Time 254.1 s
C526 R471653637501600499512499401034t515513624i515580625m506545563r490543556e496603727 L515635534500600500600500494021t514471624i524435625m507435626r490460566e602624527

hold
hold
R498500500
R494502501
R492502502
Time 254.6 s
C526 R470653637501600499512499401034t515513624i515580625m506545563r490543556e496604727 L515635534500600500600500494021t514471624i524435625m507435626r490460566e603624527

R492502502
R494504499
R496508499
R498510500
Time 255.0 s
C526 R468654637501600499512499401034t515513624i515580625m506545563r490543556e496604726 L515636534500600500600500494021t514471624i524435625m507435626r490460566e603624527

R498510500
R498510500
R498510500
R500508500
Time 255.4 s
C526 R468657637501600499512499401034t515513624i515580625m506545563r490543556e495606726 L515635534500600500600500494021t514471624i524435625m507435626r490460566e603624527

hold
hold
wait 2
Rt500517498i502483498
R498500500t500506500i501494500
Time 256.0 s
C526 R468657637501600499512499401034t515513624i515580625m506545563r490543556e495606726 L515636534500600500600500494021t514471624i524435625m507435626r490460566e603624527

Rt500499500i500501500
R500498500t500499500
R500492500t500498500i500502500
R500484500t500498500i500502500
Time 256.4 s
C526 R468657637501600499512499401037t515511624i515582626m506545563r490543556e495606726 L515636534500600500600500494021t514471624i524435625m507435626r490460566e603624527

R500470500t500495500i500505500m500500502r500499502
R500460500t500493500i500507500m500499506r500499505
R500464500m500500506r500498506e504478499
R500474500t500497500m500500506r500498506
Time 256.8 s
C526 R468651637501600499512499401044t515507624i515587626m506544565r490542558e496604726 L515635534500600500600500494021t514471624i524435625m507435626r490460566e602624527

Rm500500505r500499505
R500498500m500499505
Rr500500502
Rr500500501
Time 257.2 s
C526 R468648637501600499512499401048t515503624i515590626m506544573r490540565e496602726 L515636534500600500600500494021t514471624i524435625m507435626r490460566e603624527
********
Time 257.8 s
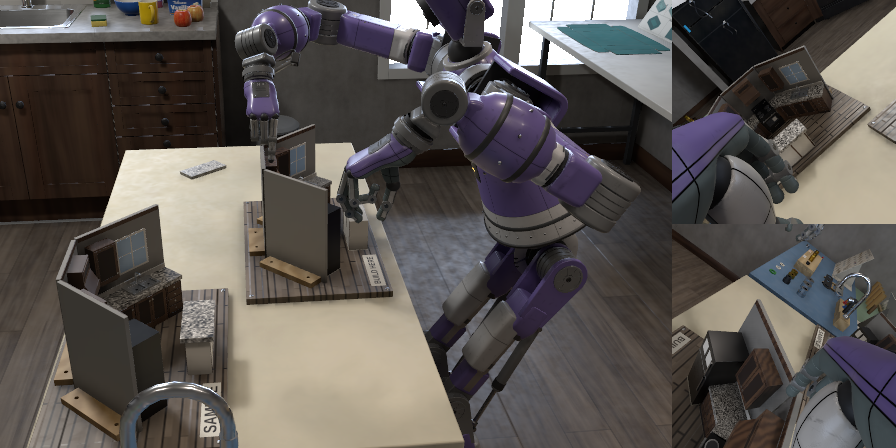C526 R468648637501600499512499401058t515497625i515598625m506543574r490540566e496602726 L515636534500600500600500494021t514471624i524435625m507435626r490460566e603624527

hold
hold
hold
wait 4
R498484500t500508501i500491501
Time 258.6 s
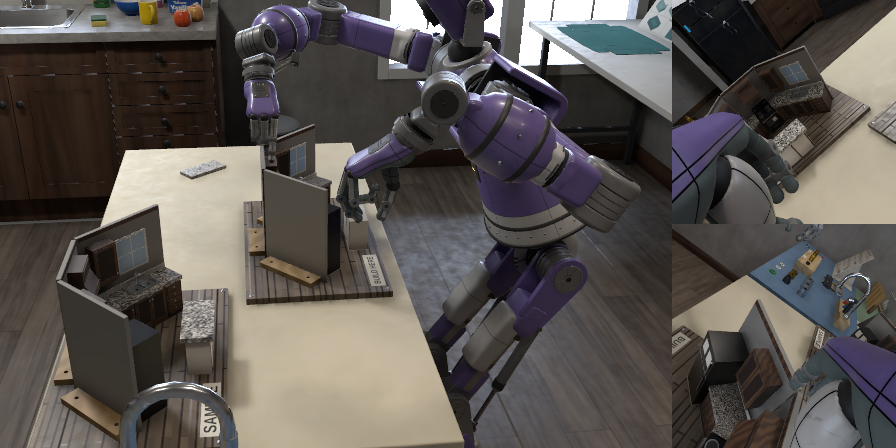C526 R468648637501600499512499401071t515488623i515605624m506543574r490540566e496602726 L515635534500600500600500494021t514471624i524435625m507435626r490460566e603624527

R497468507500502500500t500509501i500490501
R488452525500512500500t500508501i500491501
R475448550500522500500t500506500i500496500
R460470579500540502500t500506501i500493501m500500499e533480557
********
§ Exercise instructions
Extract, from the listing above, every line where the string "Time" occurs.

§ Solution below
Time 254.1 s
Time 254.6 s
Time 255.0 s
Time 255.4 s
Time 256.0 s
Time 256.4 s
Time 256.8 s
Time 257.2 s
Time 257.8 s
Time 258.6 s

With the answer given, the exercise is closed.